Last summer, I took a plane from Oakland to Pennsylvania for a summer camp. I’d saved a few hours of music on my phone, mostly stuff I hadn’t heard before. That was the first time I heard Who’s Next, the Who’s 1971 album, which is, in my opinion, one of the shining jewels of their career. I had no idea what I supposed to think, or what had been intended by the guys who made it. I just liked it, all of it. It was thoughtful, catchy, even humorous at times. The bass was loud and intricate, the rhythm guitar work just perfect, the singing passionate to the point of aggressive, and the drums just a spectacular, beautiful clatter. It was the first time I’d been impacted by music so deeply, it felt like a personal letter rather than an ambient distraction.
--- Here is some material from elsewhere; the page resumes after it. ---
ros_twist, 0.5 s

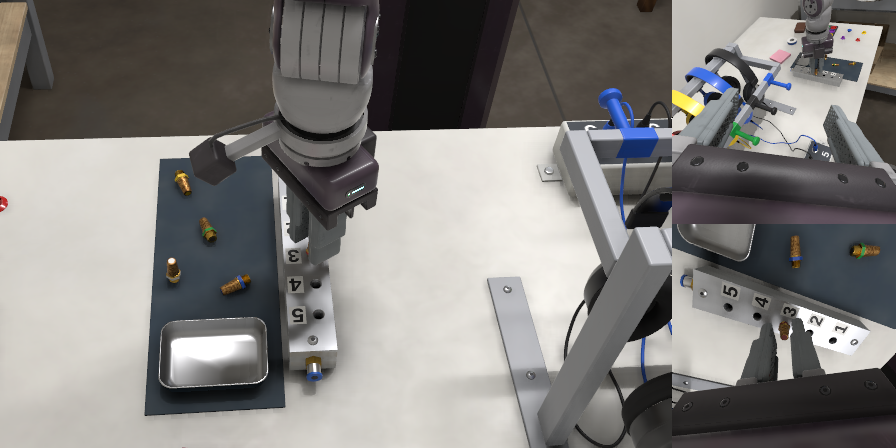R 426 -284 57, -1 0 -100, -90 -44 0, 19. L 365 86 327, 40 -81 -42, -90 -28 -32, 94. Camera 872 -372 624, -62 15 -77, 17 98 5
I started the album as the plane took off, and both my feeling of uncertainty about the trip and my apprehensive unfamiliarity for the music faded off with time. It was a remastered version, deluxe re-issue whatever, so it had a couple bonus tracks. Live material. I loved that stuff, maybe more than the cleaner, less urgent versions of those songs on the albums. There was so much unfiltered volume in those recordings.

Many studies have found close ties between listening to or playing music and increased academic aptitude, particularly among low-income youth. It’s motivated me better than most of my teachers and given me an amazing sense of what art can be and do.

Music is inspirational, powerful and sometimes the only thing that can really make us think about new concepts in a meaningful way.